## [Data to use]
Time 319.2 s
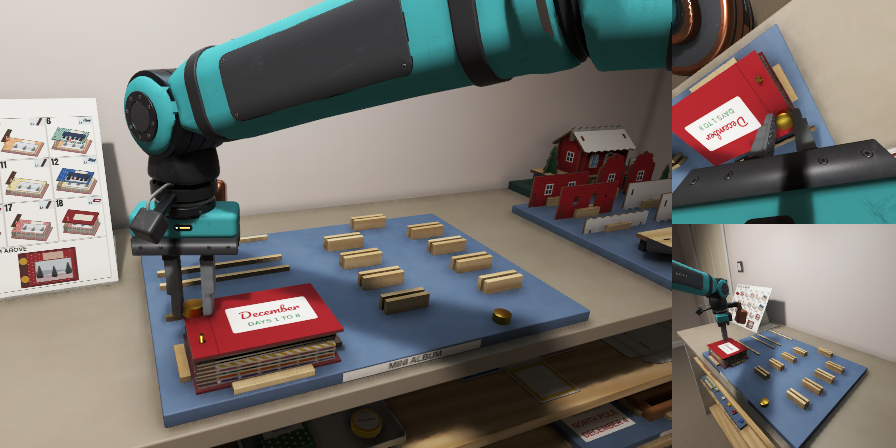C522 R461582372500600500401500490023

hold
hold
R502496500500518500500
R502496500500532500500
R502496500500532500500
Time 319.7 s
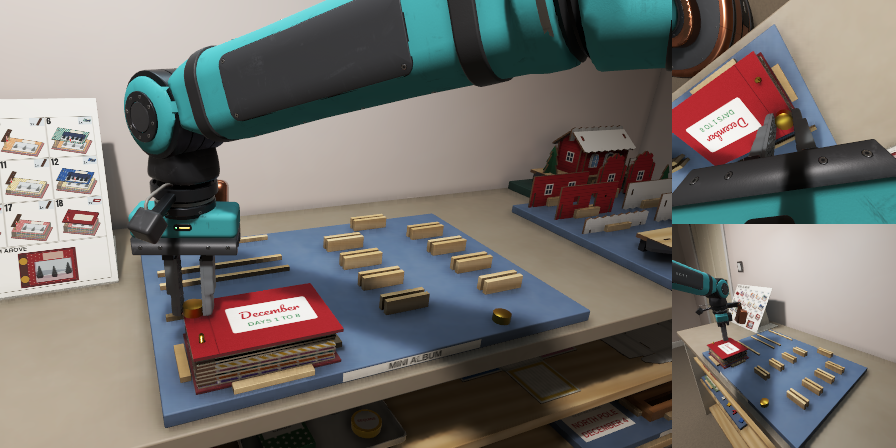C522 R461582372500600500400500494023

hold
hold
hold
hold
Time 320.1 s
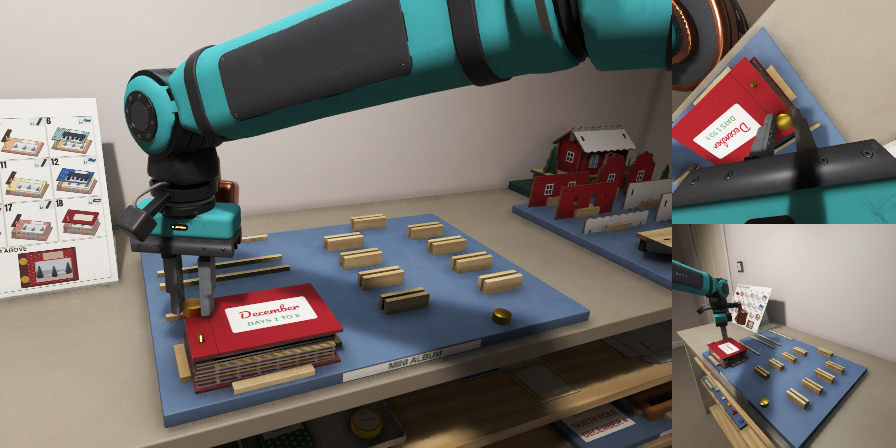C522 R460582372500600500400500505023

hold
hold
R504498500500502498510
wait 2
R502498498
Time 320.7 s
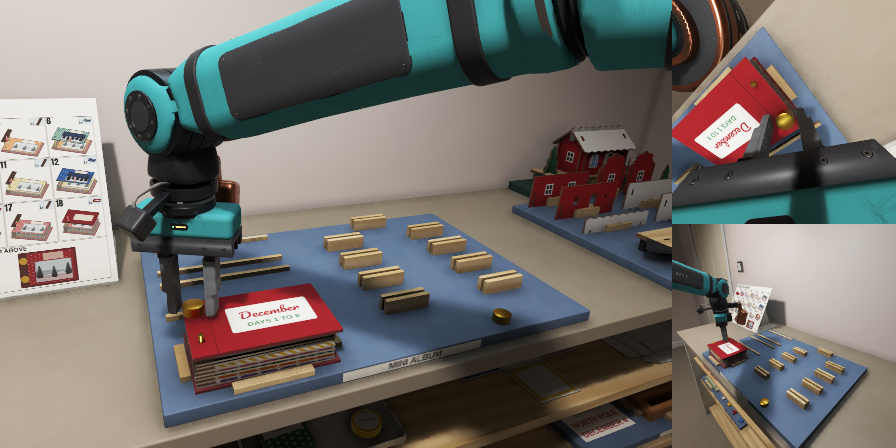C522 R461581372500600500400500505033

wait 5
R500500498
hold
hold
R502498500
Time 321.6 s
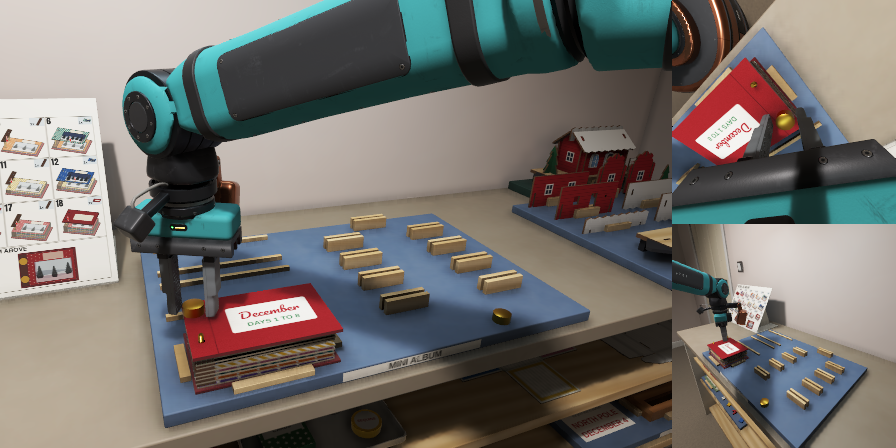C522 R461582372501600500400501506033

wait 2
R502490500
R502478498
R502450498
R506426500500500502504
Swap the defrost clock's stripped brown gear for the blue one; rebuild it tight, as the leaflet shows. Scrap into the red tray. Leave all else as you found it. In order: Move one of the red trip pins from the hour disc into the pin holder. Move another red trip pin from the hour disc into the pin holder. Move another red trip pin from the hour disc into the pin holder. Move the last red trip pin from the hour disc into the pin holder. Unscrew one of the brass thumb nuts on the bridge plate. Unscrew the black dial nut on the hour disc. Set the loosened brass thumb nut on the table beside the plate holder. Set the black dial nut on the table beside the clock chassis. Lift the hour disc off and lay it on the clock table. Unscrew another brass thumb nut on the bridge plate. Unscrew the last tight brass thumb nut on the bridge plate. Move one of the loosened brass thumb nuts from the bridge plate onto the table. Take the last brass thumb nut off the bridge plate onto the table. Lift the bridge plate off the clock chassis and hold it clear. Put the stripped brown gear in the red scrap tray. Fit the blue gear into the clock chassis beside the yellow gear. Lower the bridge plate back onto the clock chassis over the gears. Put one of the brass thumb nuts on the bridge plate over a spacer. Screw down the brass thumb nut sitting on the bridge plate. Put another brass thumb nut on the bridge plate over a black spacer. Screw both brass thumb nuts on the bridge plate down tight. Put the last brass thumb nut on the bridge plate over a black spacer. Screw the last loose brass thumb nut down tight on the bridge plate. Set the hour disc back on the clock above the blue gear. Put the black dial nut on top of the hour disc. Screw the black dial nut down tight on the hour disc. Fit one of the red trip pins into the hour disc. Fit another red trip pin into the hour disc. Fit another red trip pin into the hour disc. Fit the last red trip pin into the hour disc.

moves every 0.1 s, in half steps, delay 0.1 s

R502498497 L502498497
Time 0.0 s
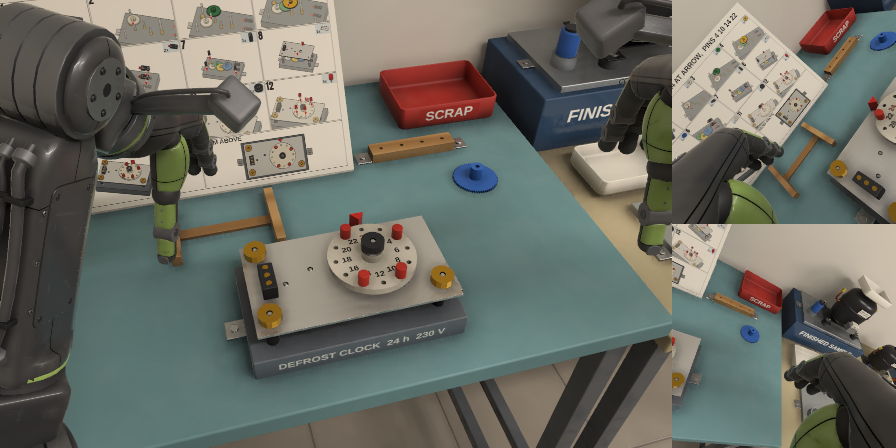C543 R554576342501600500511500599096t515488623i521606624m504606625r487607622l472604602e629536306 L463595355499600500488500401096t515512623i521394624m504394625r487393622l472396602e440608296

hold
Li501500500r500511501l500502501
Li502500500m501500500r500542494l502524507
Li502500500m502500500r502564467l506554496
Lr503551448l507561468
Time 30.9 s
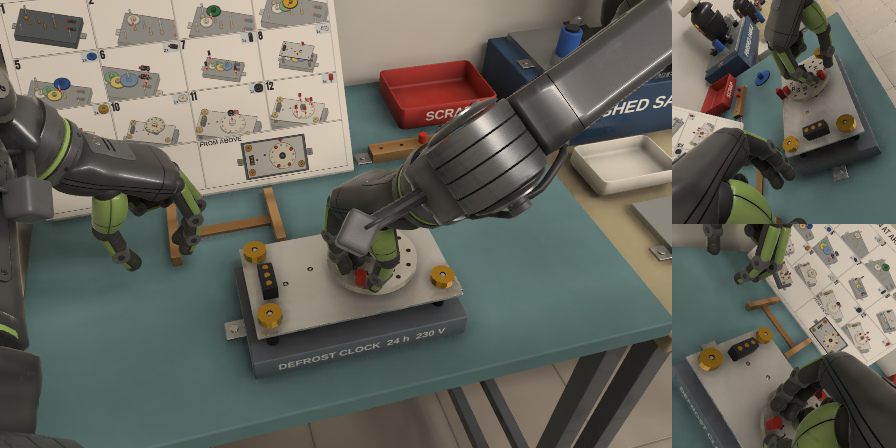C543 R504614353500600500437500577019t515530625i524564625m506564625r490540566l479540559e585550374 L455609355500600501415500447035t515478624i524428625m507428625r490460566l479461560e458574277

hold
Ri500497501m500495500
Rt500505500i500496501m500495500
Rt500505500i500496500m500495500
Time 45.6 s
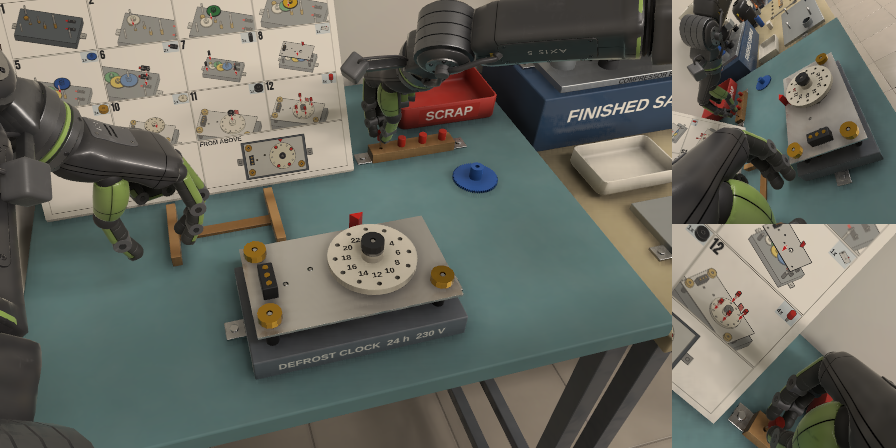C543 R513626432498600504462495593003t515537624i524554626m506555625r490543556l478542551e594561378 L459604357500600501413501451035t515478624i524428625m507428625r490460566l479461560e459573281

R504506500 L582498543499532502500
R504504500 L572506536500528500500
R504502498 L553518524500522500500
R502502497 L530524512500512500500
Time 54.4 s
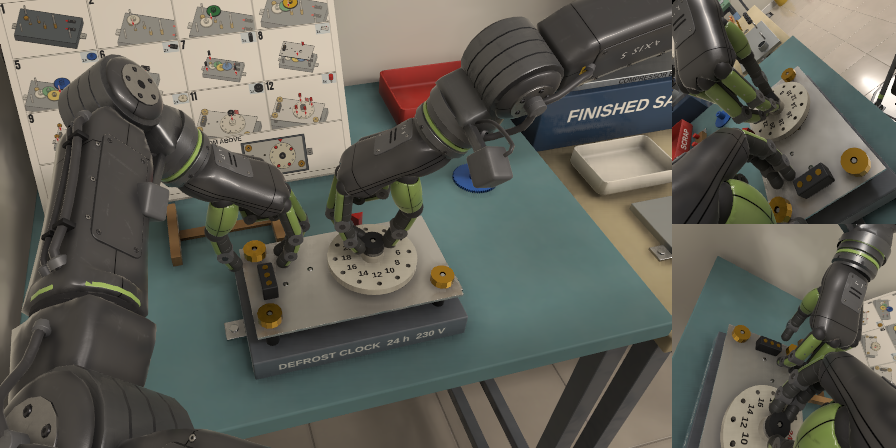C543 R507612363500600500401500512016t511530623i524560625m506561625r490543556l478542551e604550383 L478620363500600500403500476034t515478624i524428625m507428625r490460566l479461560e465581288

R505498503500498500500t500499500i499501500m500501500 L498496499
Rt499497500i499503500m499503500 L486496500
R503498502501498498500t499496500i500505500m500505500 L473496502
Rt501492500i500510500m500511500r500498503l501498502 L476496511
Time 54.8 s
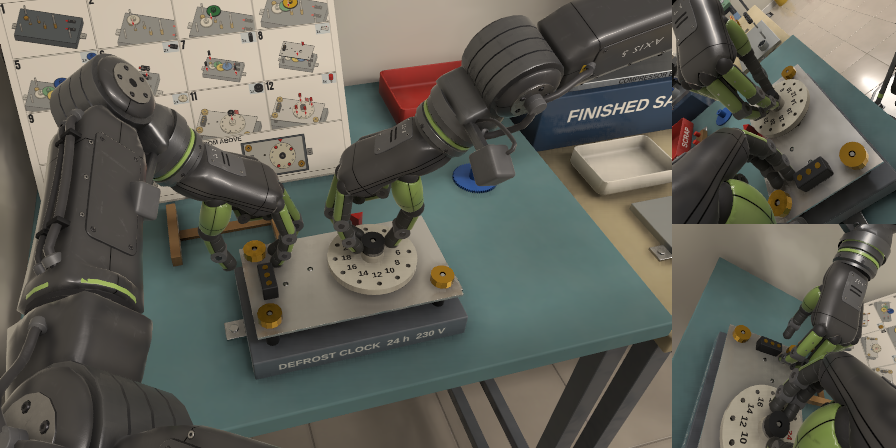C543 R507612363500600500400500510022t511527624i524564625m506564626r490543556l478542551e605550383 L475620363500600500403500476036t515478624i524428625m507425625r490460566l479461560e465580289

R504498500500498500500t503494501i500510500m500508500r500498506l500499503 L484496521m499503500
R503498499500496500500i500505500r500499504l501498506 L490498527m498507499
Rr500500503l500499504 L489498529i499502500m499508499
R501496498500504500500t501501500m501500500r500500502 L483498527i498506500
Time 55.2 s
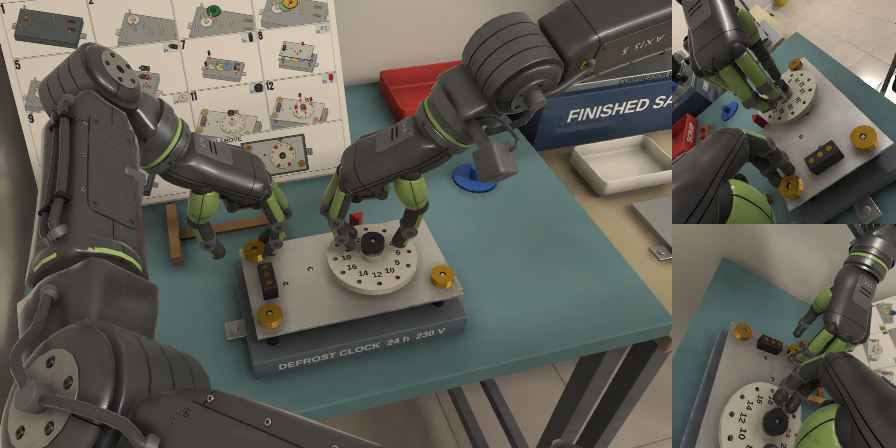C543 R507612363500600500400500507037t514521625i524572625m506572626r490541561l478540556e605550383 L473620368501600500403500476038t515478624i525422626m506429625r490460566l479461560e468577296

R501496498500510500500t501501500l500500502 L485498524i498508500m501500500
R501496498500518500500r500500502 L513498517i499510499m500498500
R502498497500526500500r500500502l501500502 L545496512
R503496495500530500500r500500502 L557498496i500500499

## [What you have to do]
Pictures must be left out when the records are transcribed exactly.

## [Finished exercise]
Time 319.2 s
C522 R461582372500600500401500490023

hold
hold
R502496500500518500500
R502496500500532500500
R502496500500532500500
Time 319.7 s
C522 R461582372500600500400500494023

hold
hold
hold
hold
Time 320.1 s
C522 R460582372500600500400500505023

hold
hold
R504498500500502498510
wait 2
R502498498
Time 320.7 s
C522 R461581372500600500400500505033

wait 5
R500500498
hold
hold
R502498500
Time 321.6 s
C522 R461582372501600500400501506033

wait 2
R502490500
R502478498
R502450498
R506426500500500502504
Swap the defrost clock's stripped brown gear for the blue one; rebuild it tight, as the leaflet shows. Scrap into the red tray. Leave all else as you found it. In order: Move one of the red trip pins from the hour disc into the pin holder. Move another red trip pin from the hour disc into the pin holder. Move another red trip pin from the hour disc into the pin holder. Move the last red trip pin from the hour disc into the pin holder. Unscrew one of the brass thumb nuts on the bridge plate. Unscrew the black dial nut on the hour disc. Set the loosened brass thumb nut on the table beside the plate holder. Set the black dial nut on the table beside the clock chassis. Lift the hour disc off and lay it on the clock table. Unscrew another brass thumb nut on the bridge plate. Unscrew the last tight brass thumb nut on the bridge plate. Move one of the loosened brass thumb nuts from the bridge plate onto the table. Take the last brass thumb nut off the bridge plate onto the table. Lift the bridge plate off the clock chassis and hold it clear. Put the stripped brown gear in the red scrap tray. Fit the blue gear into the clock chassis beside the yellow gear. Lower the bridge plate back onto the clock chassis over the gears. Put one of the brass thumb nuts on the bridge plate over a spacer. Screw down the brass thumb nut sitting on the bridge plate. Put another brass thumb nut on the bridge plate over a black spacer. Screw both brass thumb nuts on the bridge plate down tight. Put the last brass thumb nut on the bridge plate over a black spacer. Screw the last loose brass thumb nut down tight on the bridge plate. Set the hour disc back on the clock above the blue gear. Put the black dial nut on top of the hour disc. Screw the black dial nut down tight on the hour disc. Fit one of the red trip pins into the hour disc. Fit another red trip pin into the hour disc. Fit another red trip pin into the hour disc. Fit the last red trip pin into the hour disc.

moves every 0.1 s, in half steps, delay 0.1 s

R502498497 L502498497
Time 0.0 s
C543 R554576342501600500511500599096t515488623i521606624m504606625r487607622l472604602e629536306 L463595355499600500488500401096t515512623i521394624m504394625r487393622l472396602e440608296

hold
Li501500500r500511501l500502501
Li502500500m501500500r500542494l502524507
Li502500500m502500500r502564467l506554496
Lr503551448l507561468
Time 30.9 s
C543 R504614353500600500437500577019t515530625i524564625m506564625r490540566l479540559e585550374 L455609355500600501415500447035t515478624i524428625m507428625r490460566l479461560e458574277

hold
Ri500497501m500495500
Rt500505500i500496501m500495500
Rt500505500i500496500m500495500
Time 45.6 s
C543 R513626432498600504462495593003t515537624i524554626m506555625r490543556l478542551e594561378 L459604357500600501413501451035t515478624i524428625m507428625r490460566l479461560e459573281

R504506500 L582498543499532502500
R504504500 L572506536500528500500
R504502498 L553518524500522500500
R502502497 L530524512500512500500
Time 54.4 s
C543 R507612363500600500401500512016t511530623i524560625m506561625r490543556l478542551e604550383 L478620363500600500403500476034t515478624i524428625m507428625r490460566l479461560e465581288

R505498503500498500500t500499500i499501500m500501500 L498496499
Rt499497500i499503500m499503500 L486496500
R503498502501498498500t499496500i500505500m500505500 L473496502
Rt501492500i500510500m500511500r500498503l501498502 L476496511
Time 54.8 s
C543 R507612363500600500400500510022t511527624i524564625m506564626r490543556l478542551e605550383 L475620363500600500403500476036t515478624i524428625m507425625r490460566l479461560e465580289

R504498500500498500500t503494501i500510500m500508500r500498506l500499503 L484496521m499503500
R503498499500496500500i500505500r500499504l501498506 L490498527m498507499
Rr500500503l500499504 L489498529i499502500m499508499
R501496498500504500500t501501500m501500500r500500502 L483498527i498506500
Time 55.2 s
C543 R507612363500600500400500507037t514521625i524572625m506572626r490541561l478540556e605550383 L473620368501600500403500476038t515478624i525422626m506429625r490460566l479461560e468577296

R501496498500510500500t501501500l500500502 L485498524i498508500m501500500
R501496498500518500500r500500502 L513498517i499510499m500498500
R502498497500526500500r500500502l501500502 L545496512
R503496495500530500500r500500502 L557498496i500500499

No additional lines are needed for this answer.